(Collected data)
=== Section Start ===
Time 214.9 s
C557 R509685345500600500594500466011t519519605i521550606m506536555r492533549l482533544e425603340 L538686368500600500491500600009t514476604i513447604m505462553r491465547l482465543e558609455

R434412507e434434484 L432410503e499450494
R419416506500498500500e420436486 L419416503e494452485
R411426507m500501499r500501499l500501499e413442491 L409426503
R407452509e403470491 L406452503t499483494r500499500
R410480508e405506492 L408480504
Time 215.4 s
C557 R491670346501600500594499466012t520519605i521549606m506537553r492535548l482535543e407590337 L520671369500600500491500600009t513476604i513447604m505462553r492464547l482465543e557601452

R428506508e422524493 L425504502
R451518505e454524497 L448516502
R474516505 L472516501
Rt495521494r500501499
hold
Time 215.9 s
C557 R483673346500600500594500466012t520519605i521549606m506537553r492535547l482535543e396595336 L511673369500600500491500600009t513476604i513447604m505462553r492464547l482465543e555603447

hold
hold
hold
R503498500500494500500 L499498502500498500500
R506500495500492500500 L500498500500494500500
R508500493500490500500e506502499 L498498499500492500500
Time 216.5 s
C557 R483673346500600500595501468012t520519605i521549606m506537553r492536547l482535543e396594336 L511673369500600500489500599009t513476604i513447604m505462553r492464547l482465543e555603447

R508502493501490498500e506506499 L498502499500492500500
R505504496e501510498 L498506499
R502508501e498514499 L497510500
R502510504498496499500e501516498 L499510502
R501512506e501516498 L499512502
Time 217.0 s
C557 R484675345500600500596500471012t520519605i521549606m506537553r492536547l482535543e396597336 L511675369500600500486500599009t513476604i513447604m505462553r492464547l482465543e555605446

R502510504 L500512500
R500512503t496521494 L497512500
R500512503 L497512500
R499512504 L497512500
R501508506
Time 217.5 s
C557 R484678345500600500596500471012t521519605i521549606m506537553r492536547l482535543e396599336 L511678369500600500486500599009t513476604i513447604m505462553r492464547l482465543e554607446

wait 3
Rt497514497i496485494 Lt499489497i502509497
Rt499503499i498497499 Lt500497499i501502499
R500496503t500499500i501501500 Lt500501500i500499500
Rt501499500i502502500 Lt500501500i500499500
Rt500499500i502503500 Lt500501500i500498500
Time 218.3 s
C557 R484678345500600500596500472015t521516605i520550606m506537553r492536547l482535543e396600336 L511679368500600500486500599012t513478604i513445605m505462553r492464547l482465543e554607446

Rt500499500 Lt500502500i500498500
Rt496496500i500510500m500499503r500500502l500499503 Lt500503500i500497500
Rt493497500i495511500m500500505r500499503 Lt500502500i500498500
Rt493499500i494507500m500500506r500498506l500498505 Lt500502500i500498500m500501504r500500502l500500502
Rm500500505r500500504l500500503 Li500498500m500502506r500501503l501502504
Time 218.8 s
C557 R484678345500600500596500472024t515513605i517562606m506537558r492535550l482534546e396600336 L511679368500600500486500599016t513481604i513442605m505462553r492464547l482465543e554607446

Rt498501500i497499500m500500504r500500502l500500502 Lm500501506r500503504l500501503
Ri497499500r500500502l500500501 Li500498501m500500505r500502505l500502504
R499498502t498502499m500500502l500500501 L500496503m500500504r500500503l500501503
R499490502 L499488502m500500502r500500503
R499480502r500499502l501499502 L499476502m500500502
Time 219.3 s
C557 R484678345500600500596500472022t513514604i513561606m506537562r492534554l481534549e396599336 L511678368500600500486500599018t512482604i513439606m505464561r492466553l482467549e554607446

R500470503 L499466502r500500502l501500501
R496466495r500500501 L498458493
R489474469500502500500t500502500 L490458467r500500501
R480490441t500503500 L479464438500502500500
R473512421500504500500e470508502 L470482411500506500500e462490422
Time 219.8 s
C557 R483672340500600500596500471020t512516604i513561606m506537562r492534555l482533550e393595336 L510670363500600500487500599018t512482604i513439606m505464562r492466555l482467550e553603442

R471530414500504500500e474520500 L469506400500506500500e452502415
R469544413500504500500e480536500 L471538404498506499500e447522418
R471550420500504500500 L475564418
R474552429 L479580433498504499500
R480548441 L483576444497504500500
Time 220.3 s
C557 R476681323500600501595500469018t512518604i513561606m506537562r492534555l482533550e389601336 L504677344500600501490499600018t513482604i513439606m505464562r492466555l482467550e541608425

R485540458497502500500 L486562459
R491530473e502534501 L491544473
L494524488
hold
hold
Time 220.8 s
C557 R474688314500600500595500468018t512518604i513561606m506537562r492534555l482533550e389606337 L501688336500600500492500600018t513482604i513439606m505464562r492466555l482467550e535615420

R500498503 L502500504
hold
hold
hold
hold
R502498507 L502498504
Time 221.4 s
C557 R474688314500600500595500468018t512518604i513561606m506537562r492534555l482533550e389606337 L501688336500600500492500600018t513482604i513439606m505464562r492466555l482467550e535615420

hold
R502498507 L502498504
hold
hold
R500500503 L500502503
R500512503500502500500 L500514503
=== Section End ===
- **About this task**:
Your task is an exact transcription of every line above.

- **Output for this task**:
Time 214.9 s
C557 R509685345500600500594500466011t519519605i521550606m506536555r492533549l482533544e425603340 L538686368500600500491500600009t514476604i513447604m505462553r491465547l482465543e558609455

R434412507e434434484 L432410503e499450494
R419416506500498500500e420436486 L419416503e494452485
R411426507m500501499r500501499l500501499e413442491 L409426503
R407452509e403470491 L406452503t499483494r500499500
R410480508e405506492 L408480504
Time 215.4 s
C557 R491670346501600500594499466012t520519605i521549606m506537553r492535548l482535543e407590337 L520671369500600500491500600009t513476604i513447604m505462553r492464547l482465543e557601452

R428506508e422524493 L425504502
R451518505e454524497 L448516502
R474516505 L472516501
Rt495521494r500501499
hold
Time 215.9 s
C557 R483673346500600500594500466012t520519605i521549606m506537553r492535547l482535543e396595336 L511673369500600500491500600009t513476604i513447604m505462553r492464547l482465543e555603447

hold
hold
hold
R503498500500494500500 L499498502500498500500
R506500495500492500500 L500498500500494500500
R508500493500490500500e506502499 L498498499500492500500
Time 216.5 s
C557 R483673346500600500595501468012t520519605i521549606m506537553r492536547l482535543e396594336 L511673369500600500489500599009t513476604i513447604m505462553r492464547l482465543e555603447

R508502493501490498500e506506499 L498502499500492500500
R505504496e501510498 L498506499
R502508501e498514499 L497510500
R502510504498496499500e501516498 L499510502
R501512506e501516498 L499512502
Time 217.0 s
C557 R484675345500600500596500471012t520519605i521549606m506537553r492536547l482535543e396597336 L511675369500600500486500599009t513476604i513447604m505462553r492464547l482465543e555605446

R502510504 L500512500
R500512503t496521494 L497512500
R500512503 L497512500
R499512504 L497512500
R501508506
Time 217.5 s
C557 R484678345500600500596500471012t521519605i521549606m506537553r492536547l482535543e396599336 L511678369500600500486500599009t513476604i513447604m505462553r492464547l482465543e554607446

wait 3
Rt497514497i496485494 Lt499489497i502509497
Rt499503499i498497499 Lt500497499i501502499
R500496503t500499500i501501500 Lt500501500i500499500
Rt501499500i502502500 Lt500501500i500499500
Rt500499500i502503500 Lt500501500i500498500
Time 218.3 s
C557 R484678345500600500596500472015t521516605i520550606m506537553r492536547l482535543e396600336 L511679368500600500486500599012t513478604i513445605m505462553r492464547l482465543e554607446

Rt500499500 Lt500502500i500498500
Rt496496500i500510500m500499503r500500502l500499503 Lt500503500i500497500
Rt493497500i495511500m500500505r500499503 Lt500502500i500498500
Rt493499500i494507500m500500506r500498506l500498505 Lt500502500i500498500m500501504r500500502l500500502
Rm500500505r500500504l500500503 Li500498500m500502506r500501503l501502504
Time 218.8 s
C557 R484678345500600500596500472024t515513605i517562606m506537558r492535550l482534546e396600336 L511679368500600500486500599016t513481604i513442605m505462553r492464547l482465543e554607446

Rt498501500i497499500m500500504r500500502l500500502 Lm500501506r500503504l500501503
Ri497499500r500500502l500500501 Li500498501m500500505r500502505l500502504
R499498502t498502499m500500502l500500501 L500496503m500500504r500500503l500501503
R499490502 L499488502m500500502r500500503
R499480502r500499502l501499502 L499476502m500500502
Time 219.3 s
C557 R484678345500600500596500472022t513514604i513561606m506537562r492534554l481534549e396599336 L511678368500600500486500599018t512482604i513439606m505464561r492466553l482467549e554607446

R500470503 L499466502r500500502l501500501
R496466495r500500501 L498458493
R489474469500502500500t500502500 L490458467r500500501
R480490441t500503500 L479464438500502500500
R473512421500504500500e470508502 L470482411500506500500e462490422
Time 219.8 s
C557 R483672340500600500596500471020t512516604i513561606m506537562r492534555l482533550e393595336 L510670363500600500487500599018t512482604i513439606m505464562r492466555l482467550e553603442

R471530414500504500500e474520500 L469506400500506500500e452502415
R469544413500504500500e480536500 L471538404498506499500e447522418
R471550420500504500500 L475564418
R474552429 L479580433498504499500
R480548441 L483576444497504500500
Time 220.3 s
C557 R476681323500600501595500469018t512518604i513561606m506537562r492534555l482533550e389601336 L504677344500600501490499600018t513482604i513439606m505464562r492466555l482467550e541608425

R485540458497502500500 L486562459
R491530473e502534501 L491544473
L494524488
hold
hold
Time 220.8 s
C557 R474688314500600500595500468018t512518604i513561606m506537562r492534555l482533550e389606337 L501688336500600500492500600018t513482604i513439606m505464562r492466555l482467550e535615420

R500498503 L502500504
hold
hold
hold
hold
R502498507 L502498504
Time 221.4 s
C557 R474688314500600500595500468018t512518604i513561606m506537562r492534555l482533550e389606337 L501688336500600500492500600018t513482604i513439606m505464562r492466555l482467550e535615420

hold
R502498507 L502498504
hold
hold
R500500503 L500502503
R500512503500502500500 L500514503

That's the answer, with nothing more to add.